Multi-Agent cubature Kalman optimizer: A novel metaheuristic algorithm for solving numerical optimization problems

Optimization problems arise in diverse fields such as engineering, economics, and industry. Metaheuristic algorithms, including the Simulated Kalman Filter (SKF), have been developed to solve these problems. SKF, inspired by the Kalman Filter (KF) in control engineering, requires three parameters (initial error covariance P(0), measurement noise Q, and process noise R). However, studies have yet to focus on tuning these parameters. Furthermore, no significant improvement is shown by the parameter-less SKF (with randomized P(0), Q, and R). Randomly choosing values between 0 and 1 may lead to too small values. As an estimator, KF raises concerns with excessively small Q and R values, which can introduce numerical stability issues and result in unreliable outcomes. Tuning parameters for SKF is a challenging and time-consuming task. The Multi-Agent Cubature Kalman Filter (MACKO), inspired by the Cubature Kalman filter (CKF), was introduced in this work. The nature of the Cubature Kalman filter (CKF) allows the use of small values for parameters P(0), Q, and R. In the MACKO algorithm, Cubature Transformation Techniques (CTT) are employed.

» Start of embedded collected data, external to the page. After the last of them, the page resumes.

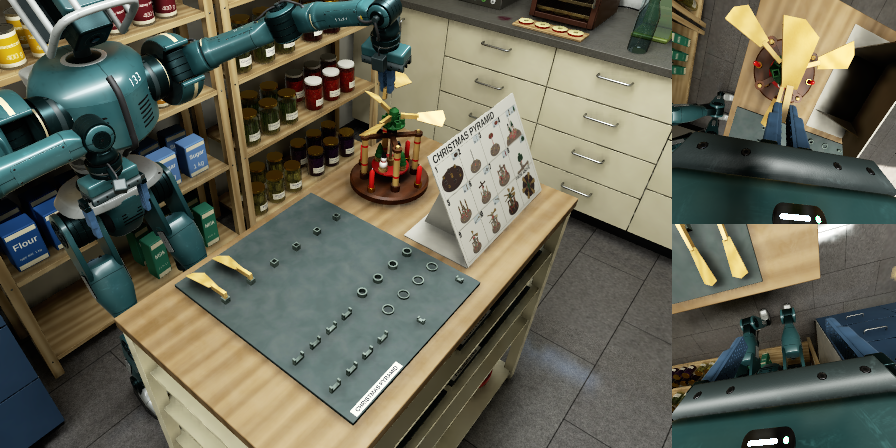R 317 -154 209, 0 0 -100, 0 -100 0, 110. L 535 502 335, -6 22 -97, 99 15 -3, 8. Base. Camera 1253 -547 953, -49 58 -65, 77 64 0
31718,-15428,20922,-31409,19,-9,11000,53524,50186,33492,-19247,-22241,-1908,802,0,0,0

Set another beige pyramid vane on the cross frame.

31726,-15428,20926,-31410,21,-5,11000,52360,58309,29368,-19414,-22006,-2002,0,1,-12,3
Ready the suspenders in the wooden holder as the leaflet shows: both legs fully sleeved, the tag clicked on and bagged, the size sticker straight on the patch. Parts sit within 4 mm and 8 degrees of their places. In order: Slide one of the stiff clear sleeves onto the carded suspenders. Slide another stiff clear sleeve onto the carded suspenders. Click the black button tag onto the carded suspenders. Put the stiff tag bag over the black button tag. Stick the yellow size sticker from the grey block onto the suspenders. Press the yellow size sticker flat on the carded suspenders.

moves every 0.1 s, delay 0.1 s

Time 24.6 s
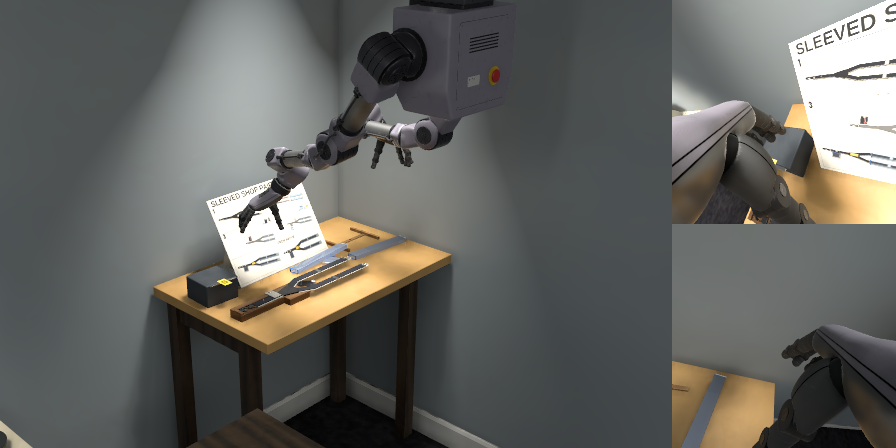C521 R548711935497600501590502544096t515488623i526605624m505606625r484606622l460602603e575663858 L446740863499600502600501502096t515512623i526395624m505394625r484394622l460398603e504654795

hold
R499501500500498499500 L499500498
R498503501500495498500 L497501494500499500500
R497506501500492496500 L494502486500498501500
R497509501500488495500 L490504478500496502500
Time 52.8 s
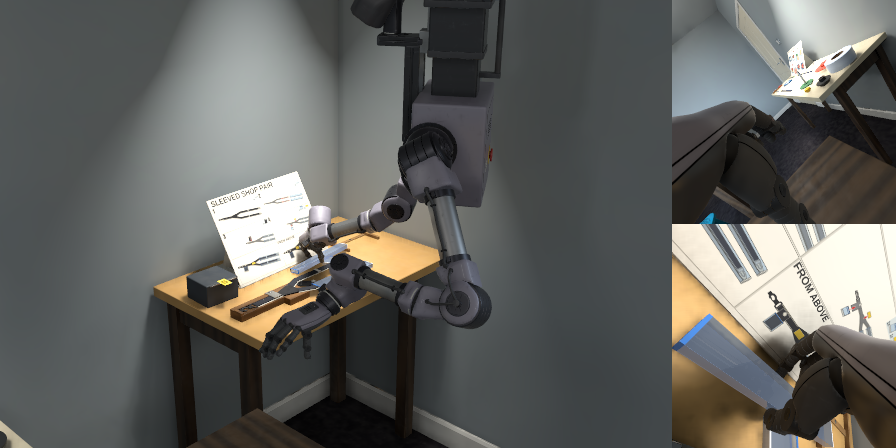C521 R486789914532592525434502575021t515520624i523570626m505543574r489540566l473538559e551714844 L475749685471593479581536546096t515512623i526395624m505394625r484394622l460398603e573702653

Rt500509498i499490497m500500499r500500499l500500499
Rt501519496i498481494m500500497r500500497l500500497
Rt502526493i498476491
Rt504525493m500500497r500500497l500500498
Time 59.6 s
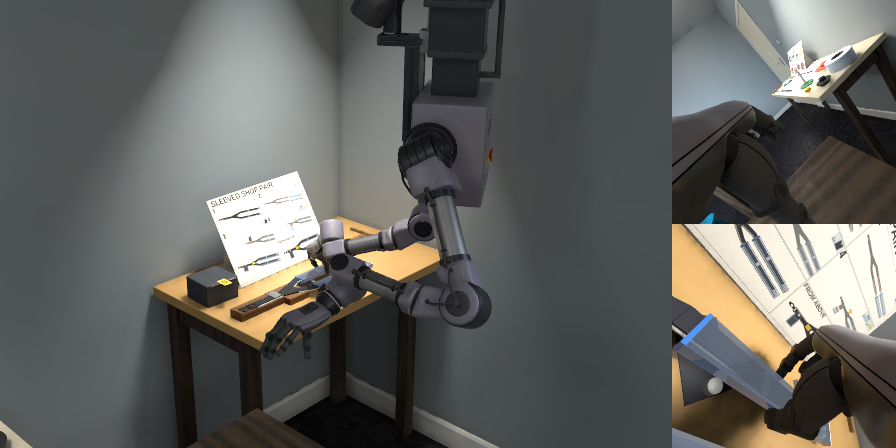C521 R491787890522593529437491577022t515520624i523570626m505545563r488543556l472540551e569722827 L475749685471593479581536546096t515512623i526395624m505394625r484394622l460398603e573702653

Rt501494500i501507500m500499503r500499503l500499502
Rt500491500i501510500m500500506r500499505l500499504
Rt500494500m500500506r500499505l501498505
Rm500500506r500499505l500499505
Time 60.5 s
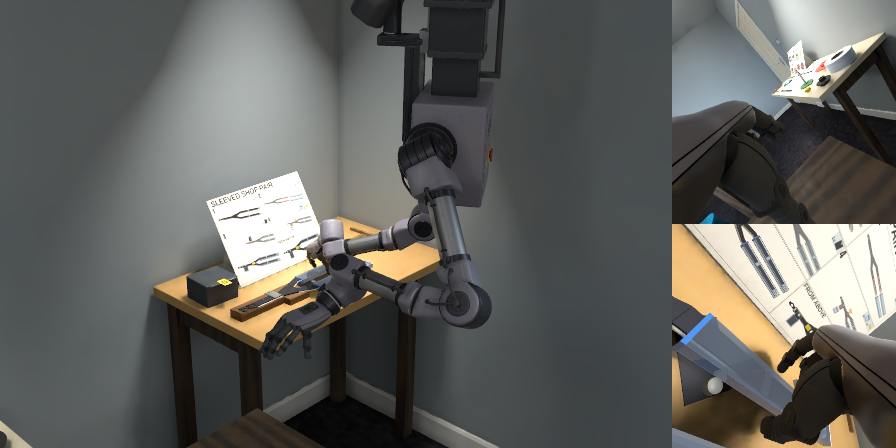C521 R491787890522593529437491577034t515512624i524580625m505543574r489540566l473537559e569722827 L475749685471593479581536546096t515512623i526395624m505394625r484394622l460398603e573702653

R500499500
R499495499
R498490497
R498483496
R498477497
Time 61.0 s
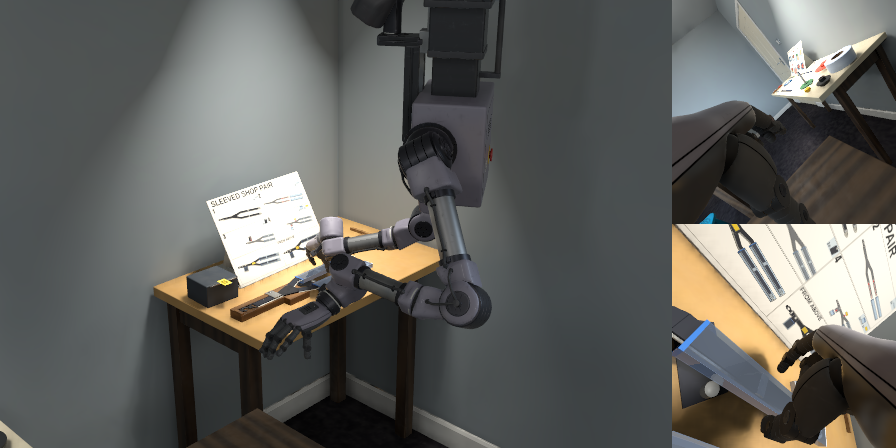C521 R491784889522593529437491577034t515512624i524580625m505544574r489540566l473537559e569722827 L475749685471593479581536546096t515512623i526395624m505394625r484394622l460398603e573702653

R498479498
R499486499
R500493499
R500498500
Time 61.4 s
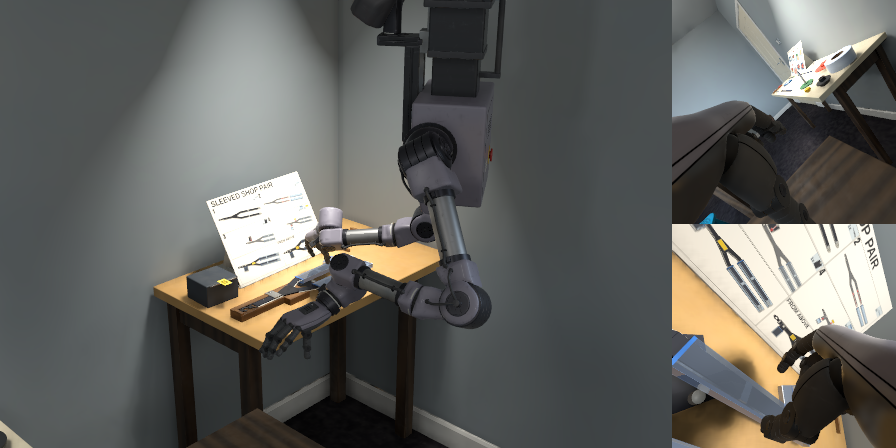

CTT can use small values for parameters P(0), Q, and R, so CKF was developed to overcome KF and other estimation algorithms. Moreover, in CTT, the term local neighborhoods is used to propagate the cubature point in local search, where the radius, δ, of local search is updated in every iteration to balance between the exploration and exploitation processes. MACKO is evaluated on the CEC 2014 benchmark suite with 30 optimization problems, and its performance is compared with nine existing metaheuristic algorithms. Simulation results demonstrate that MACKO is superior, outperforming the benchmark algorithms, as indicated by Friedman's test with a 5 % significance level.